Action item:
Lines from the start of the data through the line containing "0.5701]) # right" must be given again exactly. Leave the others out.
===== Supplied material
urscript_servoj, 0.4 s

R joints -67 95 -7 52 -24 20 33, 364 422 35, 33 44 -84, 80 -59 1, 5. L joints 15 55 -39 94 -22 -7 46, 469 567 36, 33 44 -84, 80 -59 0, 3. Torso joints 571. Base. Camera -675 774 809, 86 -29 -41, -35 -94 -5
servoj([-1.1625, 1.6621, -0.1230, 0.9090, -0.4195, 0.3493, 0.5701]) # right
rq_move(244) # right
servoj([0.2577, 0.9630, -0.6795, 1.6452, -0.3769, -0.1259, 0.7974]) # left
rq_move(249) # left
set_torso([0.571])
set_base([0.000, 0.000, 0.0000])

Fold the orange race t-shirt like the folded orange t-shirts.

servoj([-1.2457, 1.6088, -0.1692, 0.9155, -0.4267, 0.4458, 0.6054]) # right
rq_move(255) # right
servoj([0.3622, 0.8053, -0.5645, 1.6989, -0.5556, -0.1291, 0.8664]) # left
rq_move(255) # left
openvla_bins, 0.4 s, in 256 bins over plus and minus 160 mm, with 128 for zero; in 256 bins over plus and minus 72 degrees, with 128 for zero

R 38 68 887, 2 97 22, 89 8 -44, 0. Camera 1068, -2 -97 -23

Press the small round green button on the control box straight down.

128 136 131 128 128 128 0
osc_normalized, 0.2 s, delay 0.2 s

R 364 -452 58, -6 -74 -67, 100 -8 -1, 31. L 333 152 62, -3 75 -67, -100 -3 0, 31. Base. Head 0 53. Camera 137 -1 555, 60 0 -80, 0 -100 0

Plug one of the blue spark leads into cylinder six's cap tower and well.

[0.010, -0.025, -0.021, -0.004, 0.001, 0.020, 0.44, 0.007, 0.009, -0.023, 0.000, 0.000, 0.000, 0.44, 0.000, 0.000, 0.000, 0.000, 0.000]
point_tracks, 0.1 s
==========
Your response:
urscript_servoj, 0.4 s

R joints -67 95 -7 52 -24 20 33, 364 422 35, 33 44 -84, 80 -59 1, 5. L joints 15 55 -39 94 -22 -7 46, 469 567 36, 33 44 -84, 80 -59 0, 3. Torso joints 571. Base. Camera -675 774 809, 86 -29 -41, -35 -94 -5
servoj([-1.1625, 1.6621, -0.1230, 0.9090, -0.4195, 0.3493, 0.5701]) # right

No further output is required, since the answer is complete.